As should be expected, the sidewalk is full of cracks: cracks between concrete sections, gaps between crosswalk lines, and so on. Stepping on one of these cracks results in immediate failure, with the awkward ragdoll of a main character flopping over dramatically before returning to the last checkpoint. Avoiding these cracks is what makes Steppy Pants so darn tricky. Holding down for too long, or not long enough, can easily land a foot on a crack and prematurely end a run (or walk. Whatever.)

High scores are determined by how many steps are taken in succession, but there’s also an overall distance counter that’s sort of its own separate kind of scoreboard. This is pretty nice, because it puts players under less pressure to perform perfectly every single time. Instead of worrying about getting a new personal best (which they can certainly still fret over if they’d like), they can steadily improve their overall distance traveled. Seeing other goofy characters standing off to the side as score markers for Game Center friends and other players is also a really nice touch. Breezing past a buddy or seeing someone off in the distance can be fantastic motivators.


Another thing designed to keep people coming back is the large assortment of mix-and-match outfits. Every 100 coins earned (via waiting long enough or by picking them up while walking) provides one spin of a rather large slot machine. In turn, that slot machine determines what will launch the main character forward (I don’t know) along some weird sort of prize-themed distance meter. Wherever they land, that’s what gets unlocked. New outfit pieces don’t afford any special bonuses or anything, but they do provide a nice incentive. As does seeing the weird combinations other players have come up with.

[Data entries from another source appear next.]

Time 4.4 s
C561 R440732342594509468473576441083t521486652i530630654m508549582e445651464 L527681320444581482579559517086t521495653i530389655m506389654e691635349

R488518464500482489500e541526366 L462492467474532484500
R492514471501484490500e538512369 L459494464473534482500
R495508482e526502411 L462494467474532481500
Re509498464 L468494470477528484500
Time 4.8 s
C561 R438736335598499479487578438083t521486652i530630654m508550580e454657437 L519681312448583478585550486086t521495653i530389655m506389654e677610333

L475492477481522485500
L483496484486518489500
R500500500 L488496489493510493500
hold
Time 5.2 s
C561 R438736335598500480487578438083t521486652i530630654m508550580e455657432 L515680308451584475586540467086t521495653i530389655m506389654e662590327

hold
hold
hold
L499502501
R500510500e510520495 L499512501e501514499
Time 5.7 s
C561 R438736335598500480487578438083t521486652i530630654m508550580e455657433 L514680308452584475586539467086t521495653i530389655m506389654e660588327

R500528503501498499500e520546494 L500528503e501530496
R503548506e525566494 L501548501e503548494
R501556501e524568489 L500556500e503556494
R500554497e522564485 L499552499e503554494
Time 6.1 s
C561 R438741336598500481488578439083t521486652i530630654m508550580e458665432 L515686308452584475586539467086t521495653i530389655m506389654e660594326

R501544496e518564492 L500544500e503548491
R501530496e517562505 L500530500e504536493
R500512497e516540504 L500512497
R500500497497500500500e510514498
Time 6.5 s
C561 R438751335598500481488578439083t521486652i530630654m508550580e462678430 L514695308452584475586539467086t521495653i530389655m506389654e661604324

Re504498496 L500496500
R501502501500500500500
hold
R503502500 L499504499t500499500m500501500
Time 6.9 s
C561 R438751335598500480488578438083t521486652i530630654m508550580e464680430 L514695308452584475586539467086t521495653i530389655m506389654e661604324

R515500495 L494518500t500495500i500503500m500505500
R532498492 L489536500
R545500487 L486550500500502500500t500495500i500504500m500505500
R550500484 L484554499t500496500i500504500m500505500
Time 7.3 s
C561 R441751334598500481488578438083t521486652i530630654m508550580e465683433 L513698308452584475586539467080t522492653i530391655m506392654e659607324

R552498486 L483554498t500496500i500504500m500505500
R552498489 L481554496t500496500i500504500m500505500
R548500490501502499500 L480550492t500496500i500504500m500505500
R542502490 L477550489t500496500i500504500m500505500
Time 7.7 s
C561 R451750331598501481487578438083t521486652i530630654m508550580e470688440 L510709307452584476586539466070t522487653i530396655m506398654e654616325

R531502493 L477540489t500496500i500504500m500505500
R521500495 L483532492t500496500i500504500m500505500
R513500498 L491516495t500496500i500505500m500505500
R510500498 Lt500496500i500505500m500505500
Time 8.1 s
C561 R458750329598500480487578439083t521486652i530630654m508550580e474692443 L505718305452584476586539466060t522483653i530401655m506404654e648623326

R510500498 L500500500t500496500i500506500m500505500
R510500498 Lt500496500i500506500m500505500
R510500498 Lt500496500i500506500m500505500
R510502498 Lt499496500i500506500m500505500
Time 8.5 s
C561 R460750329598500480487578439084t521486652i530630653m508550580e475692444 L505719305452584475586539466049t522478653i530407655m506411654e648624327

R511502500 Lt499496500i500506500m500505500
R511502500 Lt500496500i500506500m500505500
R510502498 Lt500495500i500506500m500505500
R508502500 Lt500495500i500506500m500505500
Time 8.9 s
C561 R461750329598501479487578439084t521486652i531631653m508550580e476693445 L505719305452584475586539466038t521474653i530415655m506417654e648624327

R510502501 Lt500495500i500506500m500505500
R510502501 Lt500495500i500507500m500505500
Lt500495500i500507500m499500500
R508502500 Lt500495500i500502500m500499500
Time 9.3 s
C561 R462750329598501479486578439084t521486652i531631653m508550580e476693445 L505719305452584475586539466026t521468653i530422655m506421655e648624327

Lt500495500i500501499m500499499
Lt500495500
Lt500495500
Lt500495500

A weird gripe I have, especially in light how many other mobile games are guilty of this, is that Steppy Pants borrows a little too much from Crossy Road’s design. The gameplay itself is very different, but the general visual style and gacha-style unlocks might be a little too close for comfort. Although what really made me raise an eyebrow was just how similar the menu buttons look, as well as how the distribution of coins is handled. I mean it’s a solid approach, and one that doesn’t feel overbearing like many other free games, but I was legitimately shocked to see that Hipster Whale (the Crossy Road developers) didn’t have their name attached to this one.


A more traditional concern, but one that’s still not great, is that of performance. I have no qualms with how Steppy Pants performs on the screen, but I’m not okay with how it seems to sap my phone’s battery. I don’t know what’s going on under the metaphorical hood, but whatever it is chews through power faster than other, far more graphically demanding games.

Really though, aside from the questionably familiar style and a potential “memory leak” or processing snafu or whatever, Steppy Pants is a fantastic “just one more try” sort of game. It’s super easy to get into, but much more difficult to put down. Especially once other players and Game Center friends start lining the sidewalk.